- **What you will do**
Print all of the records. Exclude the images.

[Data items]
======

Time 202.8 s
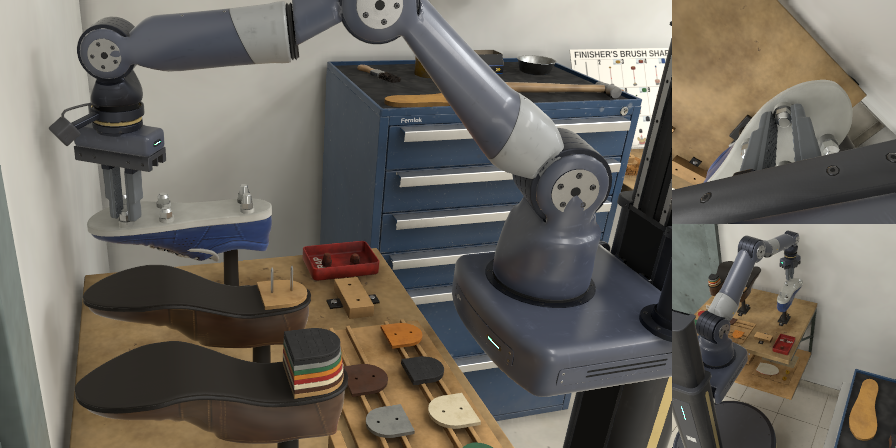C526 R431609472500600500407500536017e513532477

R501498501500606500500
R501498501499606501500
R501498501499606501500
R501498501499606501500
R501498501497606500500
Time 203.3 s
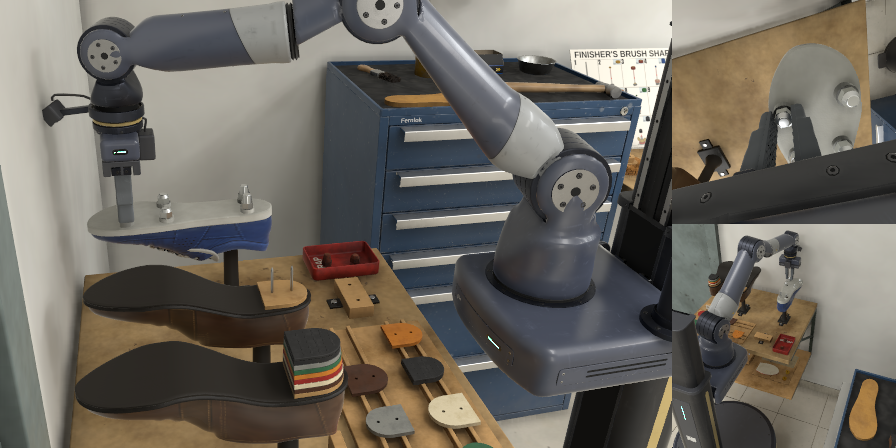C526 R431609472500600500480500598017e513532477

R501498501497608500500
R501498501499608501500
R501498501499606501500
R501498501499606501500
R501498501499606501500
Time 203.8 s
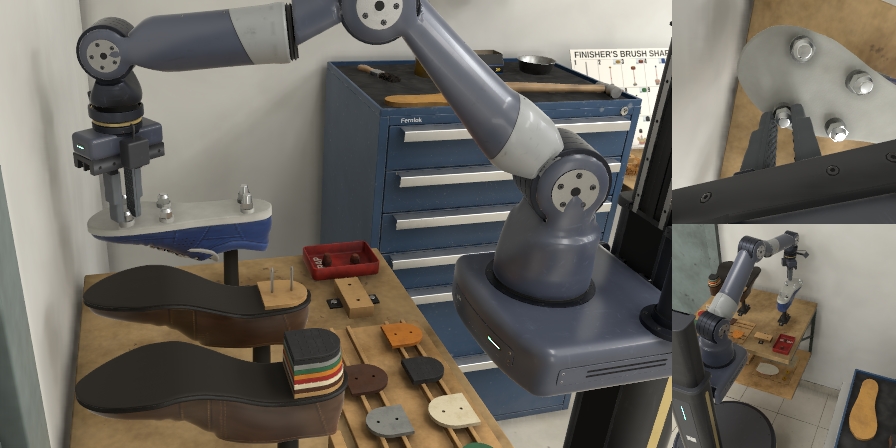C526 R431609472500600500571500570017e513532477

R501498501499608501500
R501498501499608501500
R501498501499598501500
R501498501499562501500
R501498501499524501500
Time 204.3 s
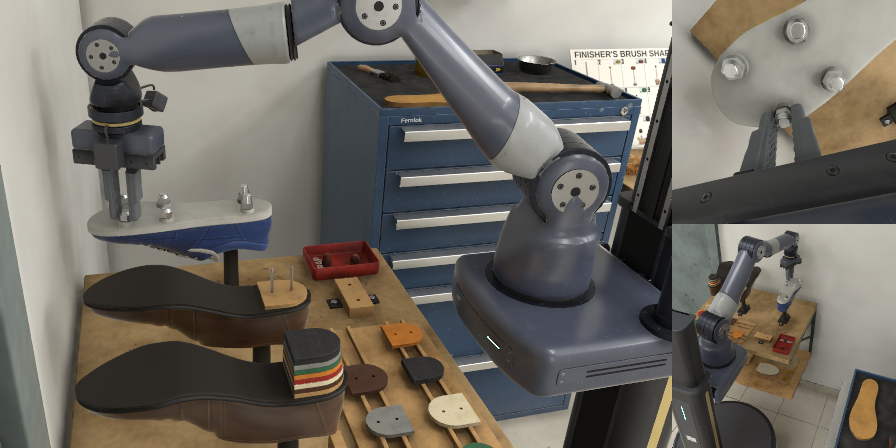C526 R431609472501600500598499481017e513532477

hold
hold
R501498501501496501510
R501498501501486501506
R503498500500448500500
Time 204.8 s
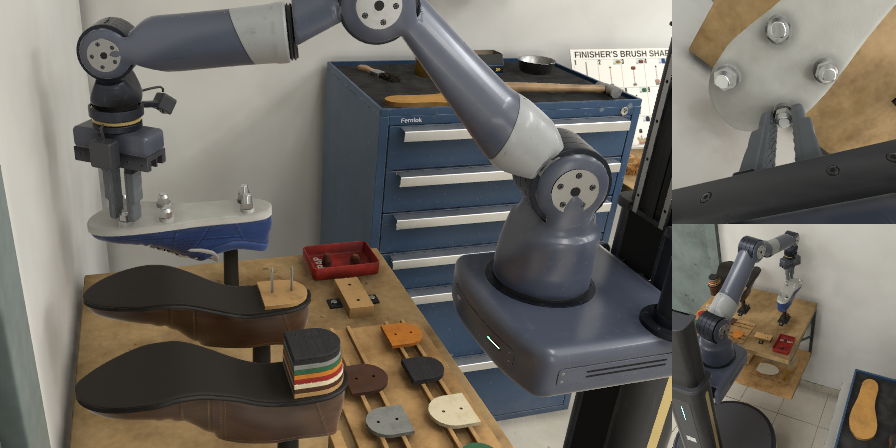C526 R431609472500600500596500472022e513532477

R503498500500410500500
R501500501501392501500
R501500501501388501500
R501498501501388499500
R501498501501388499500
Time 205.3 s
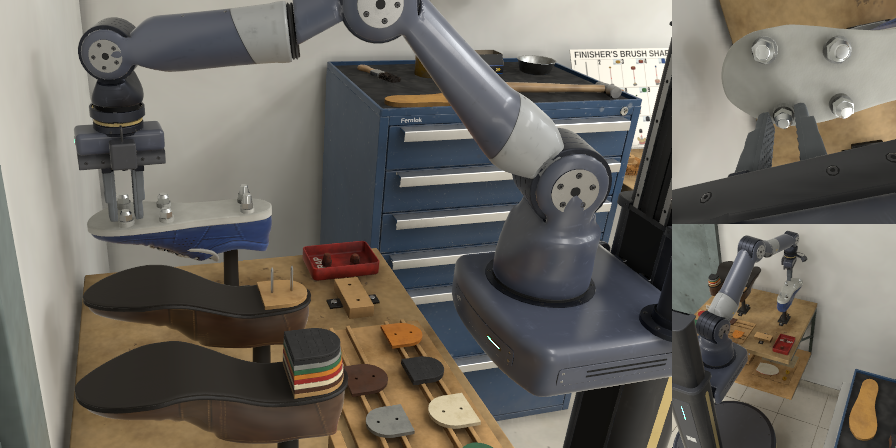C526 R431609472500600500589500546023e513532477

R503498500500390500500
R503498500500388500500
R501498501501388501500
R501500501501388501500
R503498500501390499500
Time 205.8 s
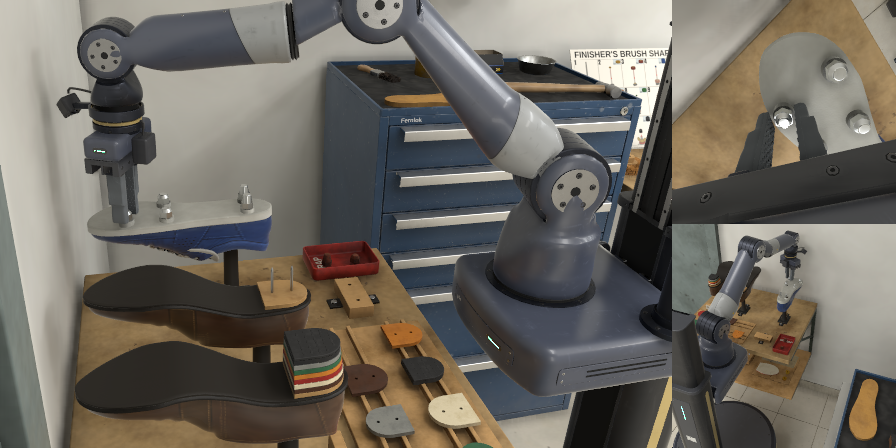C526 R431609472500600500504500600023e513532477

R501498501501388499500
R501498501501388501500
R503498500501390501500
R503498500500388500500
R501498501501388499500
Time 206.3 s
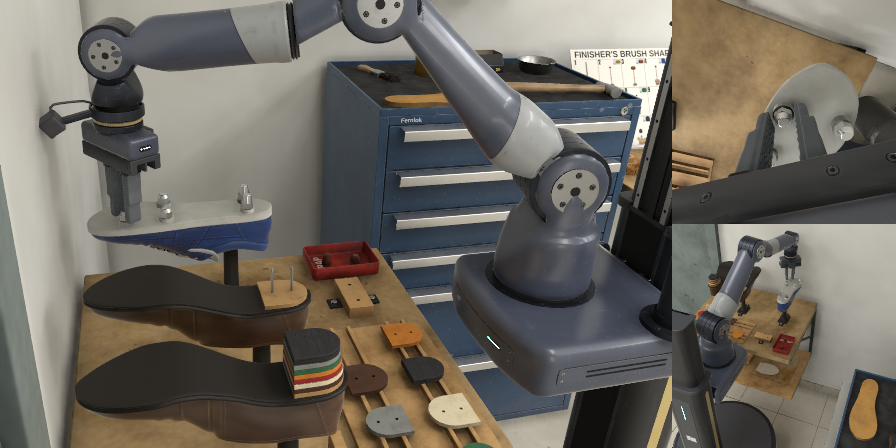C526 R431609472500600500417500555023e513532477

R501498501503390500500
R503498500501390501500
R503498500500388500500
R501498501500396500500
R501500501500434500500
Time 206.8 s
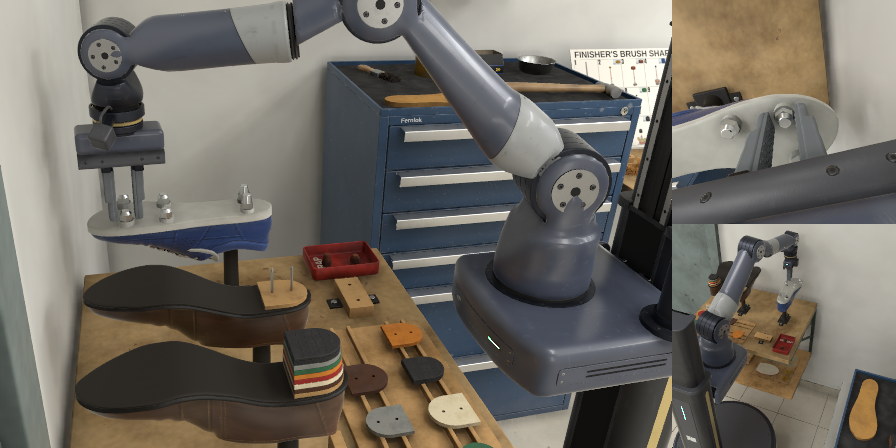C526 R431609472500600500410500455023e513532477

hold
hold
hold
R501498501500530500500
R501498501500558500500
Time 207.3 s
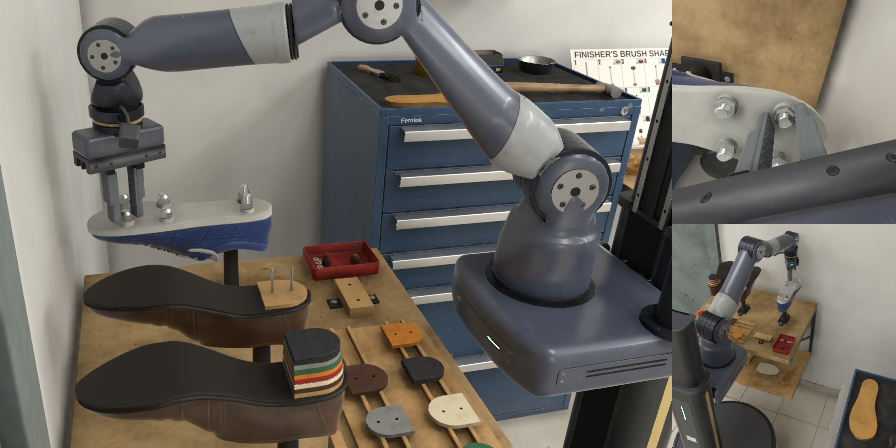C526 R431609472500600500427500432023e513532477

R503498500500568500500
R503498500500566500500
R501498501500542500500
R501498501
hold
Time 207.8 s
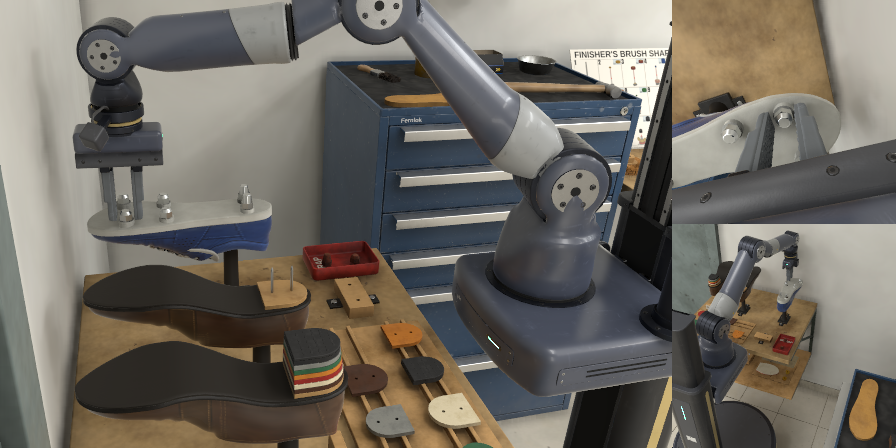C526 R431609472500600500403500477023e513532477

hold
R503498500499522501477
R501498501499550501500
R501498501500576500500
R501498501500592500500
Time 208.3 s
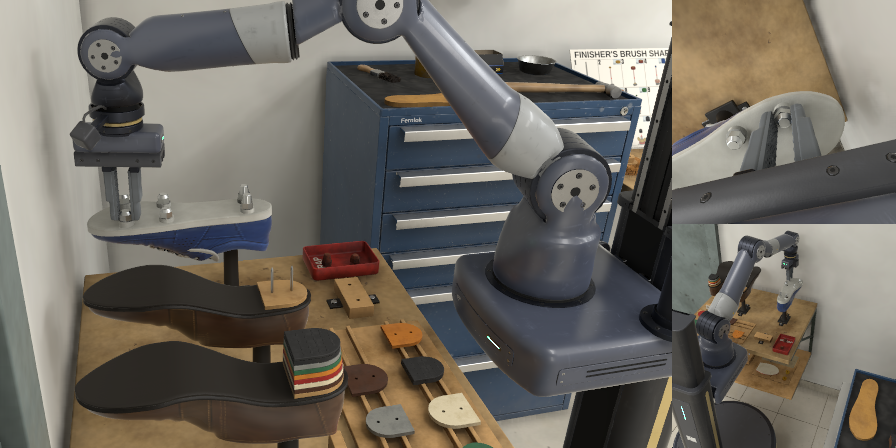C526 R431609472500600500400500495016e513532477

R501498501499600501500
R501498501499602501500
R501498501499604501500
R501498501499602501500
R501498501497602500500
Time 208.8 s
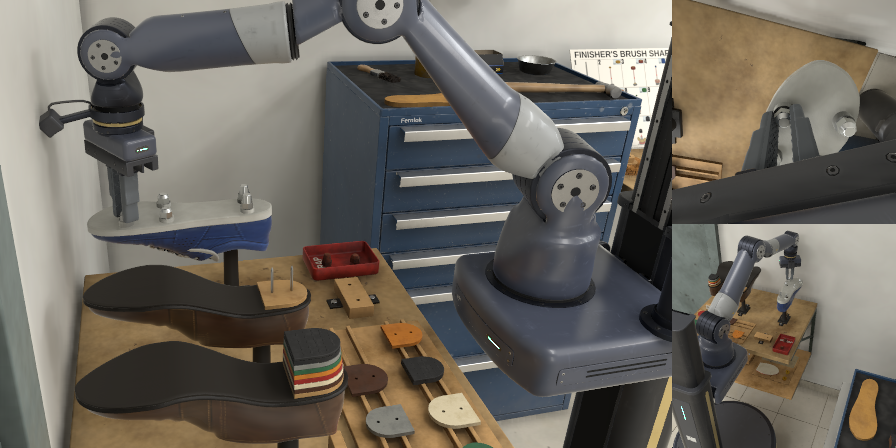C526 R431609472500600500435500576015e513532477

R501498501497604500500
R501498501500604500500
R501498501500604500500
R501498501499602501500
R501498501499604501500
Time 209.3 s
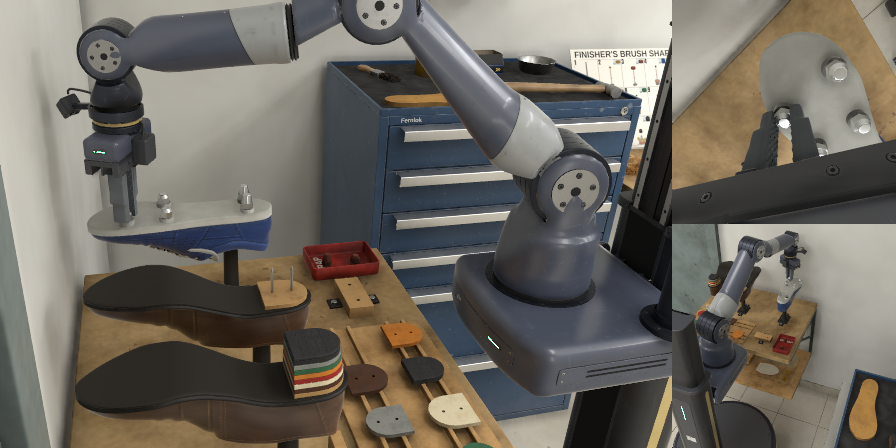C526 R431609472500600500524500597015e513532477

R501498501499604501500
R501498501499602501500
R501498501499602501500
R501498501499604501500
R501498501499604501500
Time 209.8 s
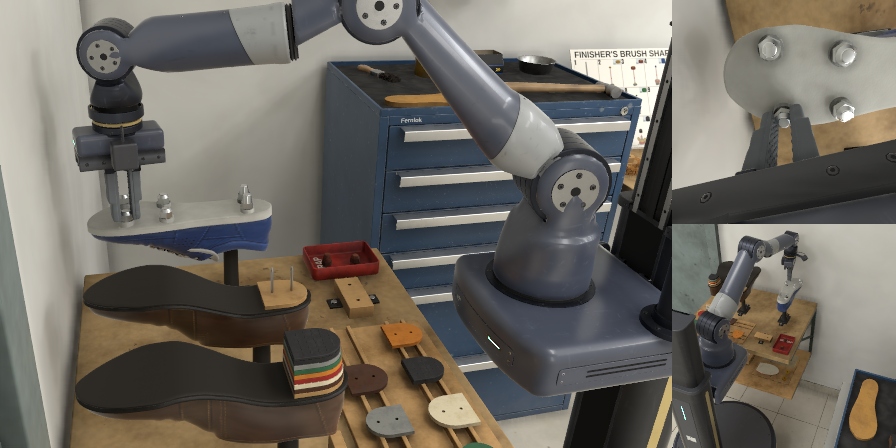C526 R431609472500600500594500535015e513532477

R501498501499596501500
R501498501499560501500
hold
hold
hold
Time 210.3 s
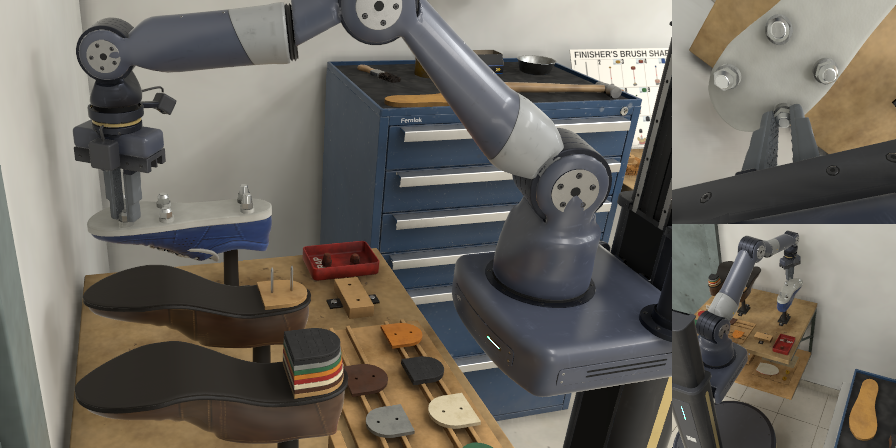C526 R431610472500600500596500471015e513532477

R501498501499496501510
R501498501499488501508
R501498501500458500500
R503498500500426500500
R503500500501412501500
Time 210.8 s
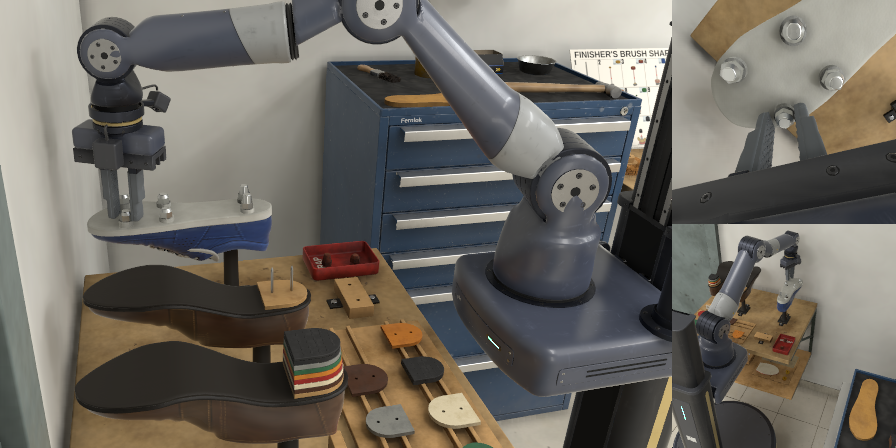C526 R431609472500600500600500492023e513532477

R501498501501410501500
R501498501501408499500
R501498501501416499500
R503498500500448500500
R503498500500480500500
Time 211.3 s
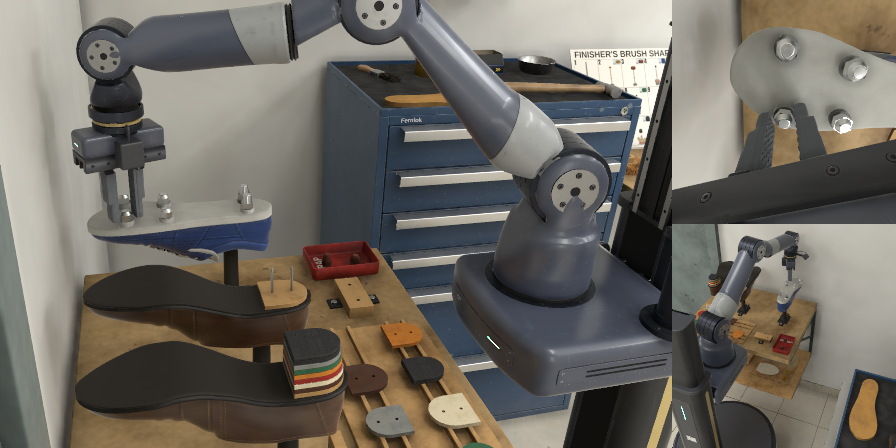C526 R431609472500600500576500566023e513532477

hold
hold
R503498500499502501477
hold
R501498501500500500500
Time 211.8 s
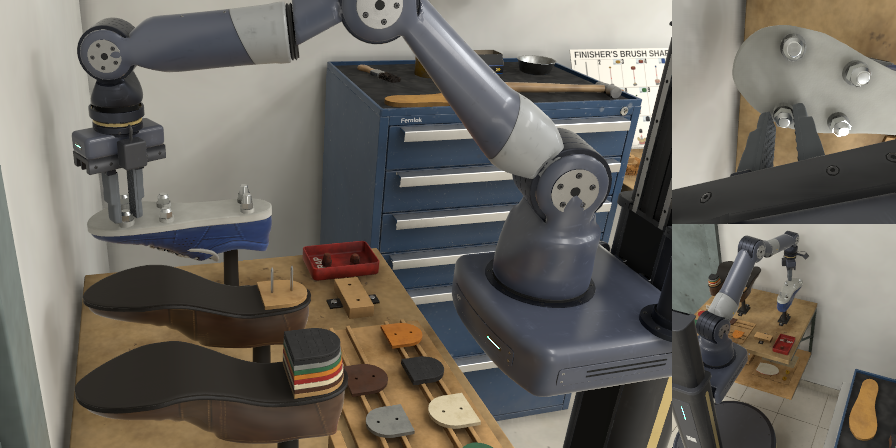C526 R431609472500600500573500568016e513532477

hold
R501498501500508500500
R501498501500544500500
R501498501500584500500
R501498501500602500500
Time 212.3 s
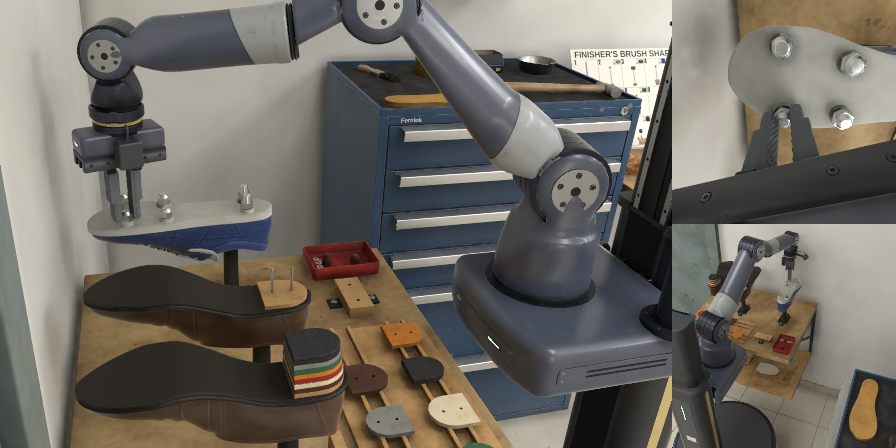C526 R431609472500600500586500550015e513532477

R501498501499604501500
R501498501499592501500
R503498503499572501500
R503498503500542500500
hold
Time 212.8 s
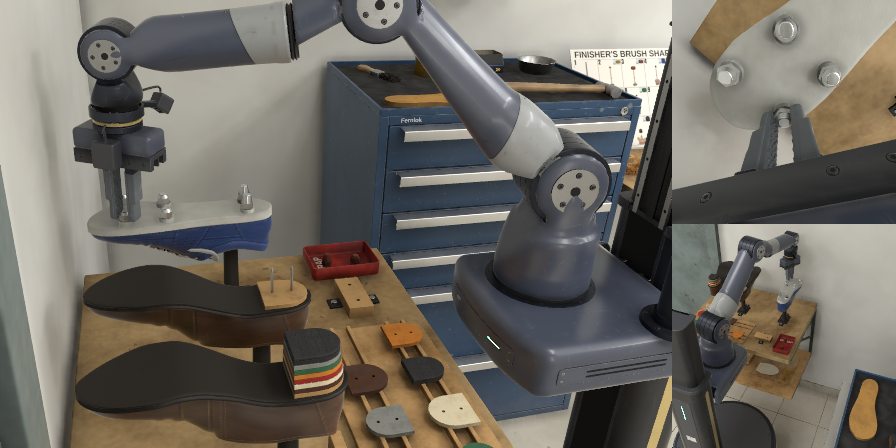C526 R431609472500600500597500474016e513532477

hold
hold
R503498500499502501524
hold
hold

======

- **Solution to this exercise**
Time 202.8 s
C526 R431609472500600500407500536017e513532477

R501498501500606500500
R501498501499606501500
R501498501499606501500
R501498501499606501500
R501498501497606500500
Time 203.3 s
C526 R431609472500600500480500598017e513532477

R501498501497608500500
R501498501499608501500
R501498501499606501500
R501498501499606501500
R501498501499606501500
Time 203.8 s
C526 R431609472500600500571500570017e513532477

R501498501499608501500
R501498501499608501500
R501498501499598501500
R501498501499562501500
R501498501499524501500
Time 204.3 s
C526 R431609472501600500598499481017e513532477

hold
hold
R501498501501496501510
R501498501501486501506
R503498500500448500500
Time 204.8 s
C526 R431609472500600500596500472022e513532477

R503498500500410500500
R501500501501392501500
R501500501501388501500
R501498501501388499500
R501498501501388499500
Time 205.3 s
C526 R431609472500600500589500546023e513532477

R503498500500390500500
R503498500500388500500
R501498501501388501500
R501500501501388501500
R503498500501390499500
Time 205.8 s
C526 R431609472500600500504500600023e513532477

R501498501501388499500
R501498501501388501500
R503498500501390501500
R503498500500388500500
R501498501501388499500
Time 206.3 s
C526 R431609472500600500417500555023e513532477

R501498501503390500500
R503498500501390501500
R503498500500388500500
R501498501500396500500
R501500501500434500500
Time 206.8 s
C526 R431609472500600500410500455023e513532477

hold
hold
hold
R501498501500530500500
R501498501500558500500
Time 207.3 s
C526 R431609472500600500427500432023e513532477

R503498500500568500500
R503498500500566500500
R501498501500542500500
R501498501
hold
Time 207.8 s
C526 R431609472500600500403500477023e513532477

hold
R503498500499522501477
R501498501499550501500
R501498501500576500500
R501498501500592500500
Time 208.3 s
C526 R431609472500600500400500495016e513532477

R501498501499600501500
R501498501499602501500
R501498501499604501500
R501498501499602501500
R501498501497602500500
Time 208.8 s
C526 R431609472500600500435500576015e513532477

R501498501497604500500
R501498501500604500500
R501498501500604500500
R501498501499602501500
R501498501499604501500
Time 209.3 s
C526 R431609472500600500524500597015e513532477

R501498501499604501500
R501498501499602501500
R501498501499602501500
R501498501499604501500
R501498501499604501500
Time 209.8 s
C526 R431609472500600500594500535015e513532477

R501498501499596501500
R501498501499560501500
hold
hold
hold
Time 210.3 s
C526 R431610472500600500596500471015e513532477

R501498501499496501510
R501498501499488501508
R501498501500458500500
R503498500500426500500
R503500500501412501500
Time 210.8 s
C526 R431609472500600500600500492023e513532477

R501498501501410501500
R501498501501408499500
R501498501501416499500
R503498500500448500500
R503498500500480500500
Time 211.3 s
C526 R431609472500600500576500566023e513532477

hold
hold
R503498500499502501477
hold
R501498501500500500500
Time 211.8 s
C526 R431609472500600500573500568016e513532477

hold
R501498501500508500500
R501498501500544500500
R501498501500584500500
R501498501500602500500
Time 212.3 s
C526 R431609472500600500586500550015e513532477

R501498501499604501500
R501498501499592501500
R503498503499572501500
R503498503500542500500
hold
Time 212.8 s
C526 R431609472500600500597500474016e513532477

hold
hold
R503498500499502501524
hold
hold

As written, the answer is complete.